Le groupe LR a rappelé que l’indemnité, désormais intégrée dans la ligne des « traitements et salaires » sur les déclarations de revenus, est avant tout « destinée à compenser des sujétions et des frais engagés, sans remboursement de la part de la collectivité, qui ne dispose pas des moyens de le faire » pour ces élus locaux des plus petites communes.

Gérald Darmanin est-il dans le vrai avec son tweet ?

Le tweet du ministre de l’Action et des Comptes publics, qui se trouvait dans sa région au moment du vote, a jeté le trouble au palais du Luxembourg, qui, en signe de protestation, a suspendu ce week-end l’examen du budget 2019. Le lendemain, Gérard Larcher, le président du Sénat, avait qualifié la sortie de Gérald Darmanin de « fake news ministérielle ». L’intéressé a « assumé » ses propos, n’y voyant « aucune provocation ».

Le plafond de l’allocation pour frais d’emplois des élus locaux, déductible des revenus déclarés, a bien été relevé par le Sénat à hauteur de 1.500 euros par mois, dans une proportion quasiment proche aux 125% mis en avant par le ministre. Mal formulé, le tweet pourrait néanmoins laisser penser que c’est l’exonération d’impôt (et non le revenu déclaré) qui s’élèverait chaque mois à 1500 euros.

En réalité, les sénateurs ont surtout été très gênés par le ton du message publié par Gérald Darmanin, au lendemain de la clôture du Congrès des maires. La majorité sénatoriale rappelle qu’il ne s’agit pas d’un « privilège » accordé aux élus locaux, ni d’un « cadeau fiscal », mais d’un rétablissement (partiel) à une situation antérieure. D’autres lui reprochent d’attiser le « populisme », en écartant la philosophie qui a motivé le dépôt de l’amendement, à savoir une préoccupation pour les élus ruraux. « En 280 caractères, on ne peut pas expliquer les choses », a mis en avant le sénateur Philippe Dallier.

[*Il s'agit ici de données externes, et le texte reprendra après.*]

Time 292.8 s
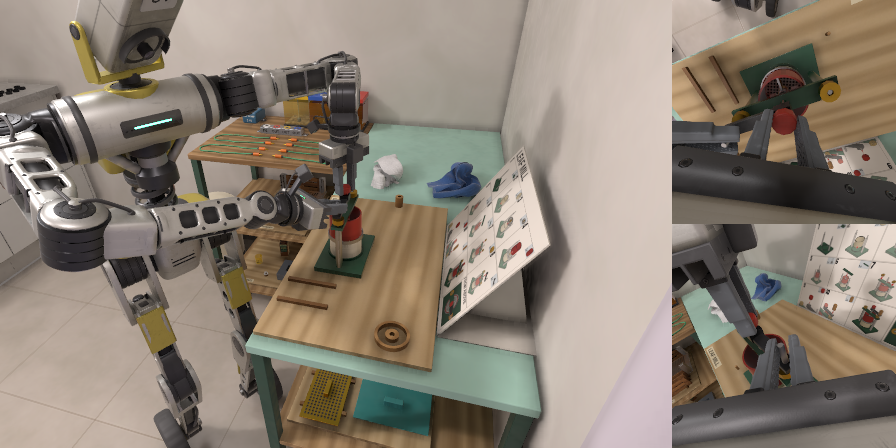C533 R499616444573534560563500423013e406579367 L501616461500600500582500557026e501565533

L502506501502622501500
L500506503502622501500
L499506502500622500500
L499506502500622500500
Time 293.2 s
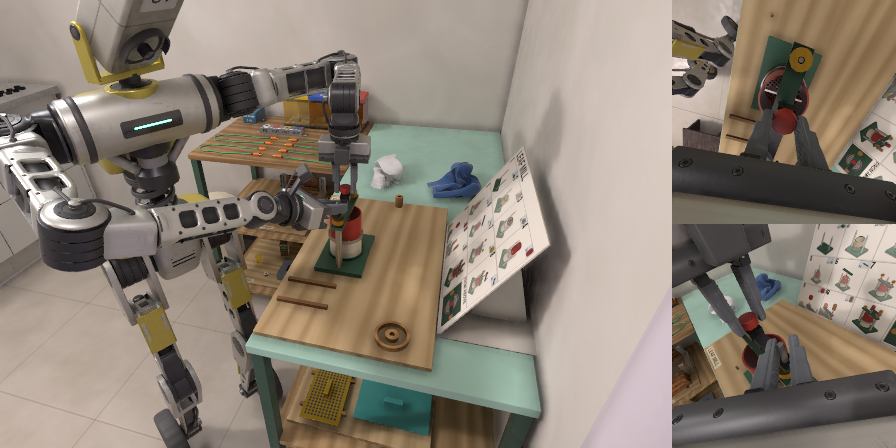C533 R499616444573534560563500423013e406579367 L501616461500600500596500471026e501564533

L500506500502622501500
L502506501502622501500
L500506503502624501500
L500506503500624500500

Quels sont les élus locaux concernés par l'amendement sénatorial ?

Le ministre oublie en parallèle de préciser qu’il s’agit des élus locaux, et non des élus en général (les parlementaires ne sont pas concernés). Il n’en reste pas moins que cet abattement s’appliquera à tous les élus locaux, qu’il s’agisse du maire d’une petite commune rurale, du conseiller départemental ou du maire d’une grande ville. Pour les maires des villes de 100.000 habitants, mieux équipées en service que les petites communes, l’indemnité brute peut s’élever jusqu’à 5.612 euros mensuels.

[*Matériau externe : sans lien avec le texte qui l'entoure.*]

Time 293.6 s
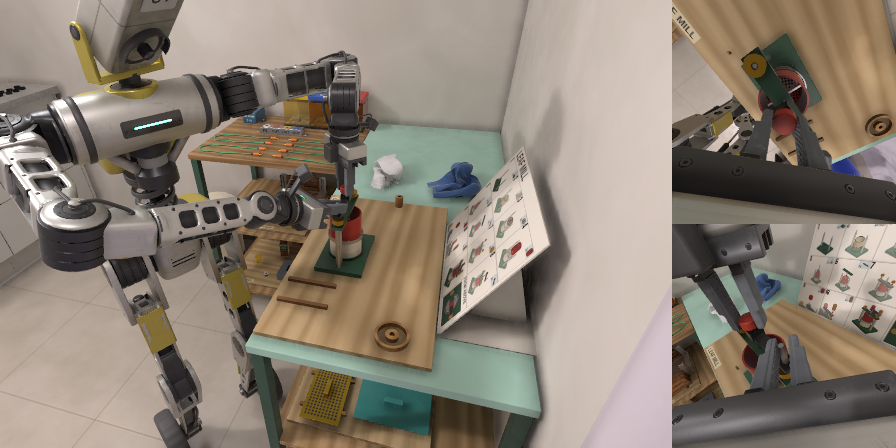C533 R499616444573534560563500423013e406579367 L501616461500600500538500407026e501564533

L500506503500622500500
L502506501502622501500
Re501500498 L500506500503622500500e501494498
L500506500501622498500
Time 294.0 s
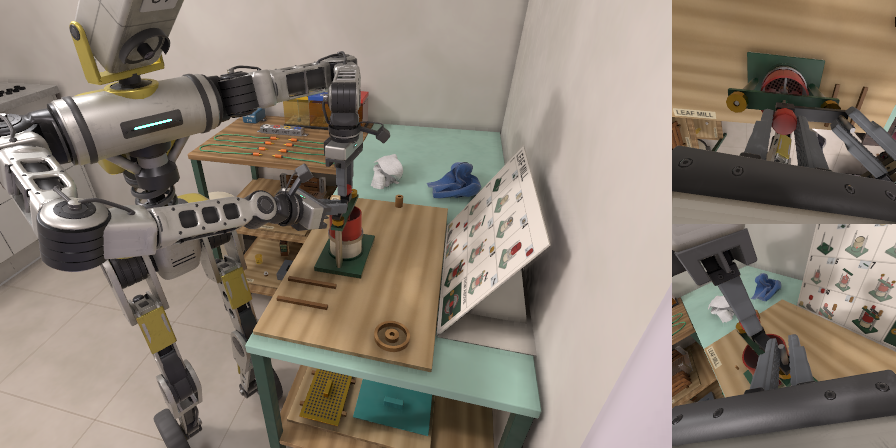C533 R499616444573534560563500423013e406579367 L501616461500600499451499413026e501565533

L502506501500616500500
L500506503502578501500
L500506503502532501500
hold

L’instauration d’une limite de revenus pour bénéficier de cette allocation déductible ne sera sans doute pas simple à mettre en place dans le cadre de la seconde délibération sur cet article, qui doit s’ouvrir entre le Sénat et le gouvernement. « La question doit s’examiner sous le strict respect des règles constitutionnelles qui prévoient une égalité de traitement à l’intérieur d’une même catégorie de contribuables », rappelle le président (PS) de la commission des Finances, Vincent Éblé.